Hacker News new | ask | show | jobs
by mustache_kimono 800 days ago
Author here. Surprised as any one this on the front page of HN.

> I don’t understand the use case. You go through the trouble of generating checksums when copying videos, but don’t want to regenerate the checksums when modifying the metadata?

Appreciate the Q, but I suppose I really don't understand it. Could be the hour?

I don't want to regenerate checksums once I know the underlying bitstream checksums are correct. I want to know the audio/video/whatever is the same as the day I received it, and I want to perform the exact same check to confirm. If I change the metadata, and I need to regenerate a checksum, I don't know that.

> If you are this concerned about data corruption why not check the metadata also?

One should of course. Please use ZFS, etc. There is perhaps no greater ZFS fan than me. See: https://github.com/kimono-koans/httm

But now imagine rewriting a stream to a different container. For instance, MP4 to MKV, or ALAC to FLAC. Wouldn't it be nice to know the bitstreams are the same?

2 comments

I hope it was a pleasant surprise, I found this from a data archivist perspective. I can't believe that only FLAC had the foresight to checksum large binary data in the media codec space.

I notice that LLM releases will include md5/sha256 for the binary data, while excluding the json metadata. I really wanted MKV to have this functionality.

> I hope it was a pleasant surprise

Of course, very pleasant!

Is the idea that there's some inherent mistrust of `-c copy` or that sometimes downstream options affect it basically invalidating it?

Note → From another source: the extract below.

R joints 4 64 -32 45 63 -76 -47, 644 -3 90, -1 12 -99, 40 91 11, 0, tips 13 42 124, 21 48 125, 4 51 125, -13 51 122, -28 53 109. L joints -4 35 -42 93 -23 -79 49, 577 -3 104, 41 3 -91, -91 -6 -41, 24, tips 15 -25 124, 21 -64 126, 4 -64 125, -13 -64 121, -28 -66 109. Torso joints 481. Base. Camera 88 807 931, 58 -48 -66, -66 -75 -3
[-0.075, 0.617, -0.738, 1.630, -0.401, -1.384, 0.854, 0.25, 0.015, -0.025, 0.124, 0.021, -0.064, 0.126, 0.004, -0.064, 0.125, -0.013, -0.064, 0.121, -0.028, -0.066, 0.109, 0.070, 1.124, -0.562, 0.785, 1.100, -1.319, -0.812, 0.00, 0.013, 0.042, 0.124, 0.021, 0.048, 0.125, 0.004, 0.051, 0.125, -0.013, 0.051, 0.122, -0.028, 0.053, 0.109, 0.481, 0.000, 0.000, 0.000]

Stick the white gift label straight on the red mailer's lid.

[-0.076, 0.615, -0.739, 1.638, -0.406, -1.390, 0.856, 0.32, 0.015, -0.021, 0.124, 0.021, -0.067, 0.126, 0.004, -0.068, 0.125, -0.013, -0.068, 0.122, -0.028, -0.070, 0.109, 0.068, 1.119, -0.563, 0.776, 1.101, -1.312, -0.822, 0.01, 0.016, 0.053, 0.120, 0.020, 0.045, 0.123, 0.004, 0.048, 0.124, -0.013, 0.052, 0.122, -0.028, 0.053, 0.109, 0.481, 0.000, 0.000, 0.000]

Edit: I see the metadata benefit in the README, just curious if there's some additionally pessimistic perspective.

> Is the idea that there's some inherent mistrust of `-c copy` or that sometimes downstream options affect it basically invalidating it?

Yes, that's one reason.

I suppose the main mistrust along those lines is -- I have all these programs which manipulate my media metadata and sometimes changes the names or locations of my media files. And I'm basically fine with lots of small automated changes to my metadata from programs like `beets`. I'd just like some assurance whatever they spit out is what I started with.

With respect to metadata more specifically, if someone cleans up the metadata on an album or adds additional information, or album art, this shouldn't invalidate any checksum.

Network transfers of media could certainly benefit from this. If I send a ALAC album to someone, and they open it 3 months later, they should be able to know what I sent is what they are listening to, even after they retagged it.